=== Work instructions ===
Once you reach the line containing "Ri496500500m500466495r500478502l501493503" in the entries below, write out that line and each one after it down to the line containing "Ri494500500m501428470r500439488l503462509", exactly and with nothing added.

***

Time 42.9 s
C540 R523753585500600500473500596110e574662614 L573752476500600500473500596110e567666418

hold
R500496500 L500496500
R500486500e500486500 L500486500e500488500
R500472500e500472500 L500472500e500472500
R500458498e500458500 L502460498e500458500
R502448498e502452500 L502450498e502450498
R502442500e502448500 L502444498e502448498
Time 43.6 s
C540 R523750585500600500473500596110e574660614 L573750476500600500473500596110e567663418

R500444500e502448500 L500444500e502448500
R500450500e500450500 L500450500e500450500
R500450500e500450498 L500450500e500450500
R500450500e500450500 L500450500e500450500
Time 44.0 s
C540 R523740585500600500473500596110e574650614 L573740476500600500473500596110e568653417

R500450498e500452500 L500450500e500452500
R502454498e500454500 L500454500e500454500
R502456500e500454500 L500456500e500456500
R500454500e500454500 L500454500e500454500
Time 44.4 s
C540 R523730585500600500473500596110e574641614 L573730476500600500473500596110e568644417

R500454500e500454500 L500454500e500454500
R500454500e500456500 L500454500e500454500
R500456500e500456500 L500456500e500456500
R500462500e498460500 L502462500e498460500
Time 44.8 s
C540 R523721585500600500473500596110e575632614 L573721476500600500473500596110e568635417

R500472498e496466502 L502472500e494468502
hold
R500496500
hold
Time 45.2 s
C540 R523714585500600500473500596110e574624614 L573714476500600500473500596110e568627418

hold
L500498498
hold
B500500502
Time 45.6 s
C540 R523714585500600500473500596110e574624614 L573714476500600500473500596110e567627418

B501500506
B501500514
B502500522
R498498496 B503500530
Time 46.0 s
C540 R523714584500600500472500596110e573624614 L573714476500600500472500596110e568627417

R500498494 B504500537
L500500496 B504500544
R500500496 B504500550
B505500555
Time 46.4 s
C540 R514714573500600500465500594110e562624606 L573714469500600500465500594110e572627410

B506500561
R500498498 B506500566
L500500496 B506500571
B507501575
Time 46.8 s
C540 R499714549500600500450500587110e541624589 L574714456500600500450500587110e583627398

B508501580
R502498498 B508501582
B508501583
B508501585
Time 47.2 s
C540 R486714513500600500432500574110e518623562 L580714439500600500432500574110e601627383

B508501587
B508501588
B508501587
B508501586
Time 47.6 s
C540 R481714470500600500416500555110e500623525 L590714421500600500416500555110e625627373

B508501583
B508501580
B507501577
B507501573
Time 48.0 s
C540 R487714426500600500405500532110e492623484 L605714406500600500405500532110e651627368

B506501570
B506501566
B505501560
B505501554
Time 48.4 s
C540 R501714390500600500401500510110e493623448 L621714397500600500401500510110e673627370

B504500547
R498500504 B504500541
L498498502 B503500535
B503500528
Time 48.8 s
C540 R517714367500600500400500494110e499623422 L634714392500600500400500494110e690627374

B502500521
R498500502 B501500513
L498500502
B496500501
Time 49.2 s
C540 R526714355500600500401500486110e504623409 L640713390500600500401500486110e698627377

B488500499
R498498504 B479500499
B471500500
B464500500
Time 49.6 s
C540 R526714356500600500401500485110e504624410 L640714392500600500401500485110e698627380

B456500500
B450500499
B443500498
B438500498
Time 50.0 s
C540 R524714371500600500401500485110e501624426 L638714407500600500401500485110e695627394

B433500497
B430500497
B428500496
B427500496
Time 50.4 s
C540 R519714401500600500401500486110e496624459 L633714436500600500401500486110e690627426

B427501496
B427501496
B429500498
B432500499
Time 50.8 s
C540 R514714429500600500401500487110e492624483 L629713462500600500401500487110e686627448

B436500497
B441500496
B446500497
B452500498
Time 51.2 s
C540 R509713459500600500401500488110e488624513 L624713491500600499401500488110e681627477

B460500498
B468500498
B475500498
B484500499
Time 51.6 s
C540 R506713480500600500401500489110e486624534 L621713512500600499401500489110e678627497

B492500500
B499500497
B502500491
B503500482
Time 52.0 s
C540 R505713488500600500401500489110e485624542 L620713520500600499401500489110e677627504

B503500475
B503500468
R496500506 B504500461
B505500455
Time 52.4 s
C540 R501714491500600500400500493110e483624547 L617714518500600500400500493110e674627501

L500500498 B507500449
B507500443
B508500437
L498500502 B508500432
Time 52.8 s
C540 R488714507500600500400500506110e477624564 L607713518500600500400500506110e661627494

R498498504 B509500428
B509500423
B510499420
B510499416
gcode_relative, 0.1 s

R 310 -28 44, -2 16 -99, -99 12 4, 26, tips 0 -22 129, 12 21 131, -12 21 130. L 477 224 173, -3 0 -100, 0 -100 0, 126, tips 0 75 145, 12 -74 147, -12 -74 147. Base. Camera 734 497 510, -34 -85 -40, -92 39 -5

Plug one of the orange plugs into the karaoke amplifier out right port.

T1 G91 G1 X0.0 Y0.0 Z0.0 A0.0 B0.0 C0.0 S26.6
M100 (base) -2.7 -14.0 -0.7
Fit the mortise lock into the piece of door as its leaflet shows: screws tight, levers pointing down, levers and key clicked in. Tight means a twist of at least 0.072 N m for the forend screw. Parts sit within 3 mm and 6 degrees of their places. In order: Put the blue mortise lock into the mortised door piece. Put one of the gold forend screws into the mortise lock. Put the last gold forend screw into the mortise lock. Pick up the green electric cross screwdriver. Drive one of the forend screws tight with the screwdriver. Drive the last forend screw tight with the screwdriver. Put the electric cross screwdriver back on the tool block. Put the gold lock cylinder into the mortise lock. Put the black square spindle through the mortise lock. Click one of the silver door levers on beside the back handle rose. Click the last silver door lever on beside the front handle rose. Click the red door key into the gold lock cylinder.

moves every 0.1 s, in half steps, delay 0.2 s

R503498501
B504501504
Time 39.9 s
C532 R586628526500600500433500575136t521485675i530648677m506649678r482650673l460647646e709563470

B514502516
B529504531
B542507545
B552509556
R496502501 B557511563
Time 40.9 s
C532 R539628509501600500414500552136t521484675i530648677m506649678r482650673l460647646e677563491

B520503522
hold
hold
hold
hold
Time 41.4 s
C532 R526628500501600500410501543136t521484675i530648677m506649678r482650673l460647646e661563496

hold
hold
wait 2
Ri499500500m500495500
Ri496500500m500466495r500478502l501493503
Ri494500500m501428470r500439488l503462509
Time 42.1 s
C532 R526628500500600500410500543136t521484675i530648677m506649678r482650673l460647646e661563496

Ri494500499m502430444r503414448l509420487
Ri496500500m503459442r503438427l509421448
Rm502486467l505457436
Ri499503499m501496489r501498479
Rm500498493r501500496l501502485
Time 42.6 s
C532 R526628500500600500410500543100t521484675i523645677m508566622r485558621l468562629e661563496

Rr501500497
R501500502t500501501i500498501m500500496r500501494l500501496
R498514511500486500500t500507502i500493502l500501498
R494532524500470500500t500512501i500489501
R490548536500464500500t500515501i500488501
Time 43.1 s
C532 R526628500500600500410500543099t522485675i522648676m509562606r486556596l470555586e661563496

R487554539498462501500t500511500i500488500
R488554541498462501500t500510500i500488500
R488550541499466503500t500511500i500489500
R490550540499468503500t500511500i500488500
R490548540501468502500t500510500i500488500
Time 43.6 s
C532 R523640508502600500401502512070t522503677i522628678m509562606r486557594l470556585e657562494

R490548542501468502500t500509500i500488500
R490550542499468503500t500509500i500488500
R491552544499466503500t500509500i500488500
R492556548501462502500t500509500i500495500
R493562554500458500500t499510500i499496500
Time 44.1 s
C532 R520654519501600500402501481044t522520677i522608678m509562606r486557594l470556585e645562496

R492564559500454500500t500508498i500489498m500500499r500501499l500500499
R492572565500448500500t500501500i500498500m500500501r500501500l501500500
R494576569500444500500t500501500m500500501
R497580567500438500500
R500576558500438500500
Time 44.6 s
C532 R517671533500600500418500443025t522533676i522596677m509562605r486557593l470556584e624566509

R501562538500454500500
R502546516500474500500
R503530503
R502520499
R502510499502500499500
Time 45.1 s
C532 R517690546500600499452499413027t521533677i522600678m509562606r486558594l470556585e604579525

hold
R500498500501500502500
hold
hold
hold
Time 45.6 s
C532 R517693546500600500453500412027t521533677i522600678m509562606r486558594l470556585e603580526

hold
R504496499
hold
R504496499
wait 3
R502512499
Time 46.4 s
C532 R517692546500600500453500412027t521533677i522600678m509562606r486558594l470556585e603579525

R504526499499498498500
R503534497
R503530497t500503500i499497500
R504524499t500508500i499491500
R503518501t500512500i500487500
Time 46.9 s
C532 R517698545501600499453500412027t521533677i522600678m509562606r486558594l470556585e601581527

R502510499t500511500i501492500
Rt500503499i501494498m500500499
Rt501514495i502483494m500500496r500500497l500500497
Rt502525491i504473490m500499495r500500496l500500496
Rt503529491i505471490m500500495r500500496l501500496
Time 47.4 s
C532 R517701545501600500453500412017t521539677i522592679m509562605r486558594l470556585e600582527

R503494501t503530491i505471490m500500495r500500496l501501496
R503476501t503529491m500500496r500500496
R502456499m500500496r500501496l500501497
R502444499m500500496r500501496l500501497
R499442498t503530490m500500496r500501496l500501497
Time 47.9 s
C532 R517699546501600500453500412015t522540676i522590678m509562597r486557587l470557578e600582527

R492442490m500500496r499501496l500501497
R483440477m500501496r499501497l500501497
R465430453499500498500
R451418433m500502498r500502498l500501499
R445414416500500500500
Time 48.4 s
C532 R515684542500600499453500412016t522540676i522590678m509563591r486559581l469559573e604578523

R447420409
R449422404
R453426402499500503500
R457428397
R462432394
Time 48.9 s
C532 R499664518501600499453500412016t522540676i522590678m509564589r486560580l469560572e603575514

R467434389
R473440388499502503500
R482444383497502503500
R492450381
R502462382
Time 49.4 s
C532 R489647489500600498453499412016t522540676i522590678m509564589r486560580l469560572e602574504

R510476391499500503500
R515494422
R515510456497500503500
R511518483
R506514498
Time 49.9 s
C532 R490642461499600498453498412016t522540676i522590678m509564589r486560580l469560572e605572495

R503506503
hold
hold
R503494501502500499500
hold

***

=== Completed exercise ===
Ri496500500m500466495r500478502l501493503
Ri494500500m501428470r500439488l503462509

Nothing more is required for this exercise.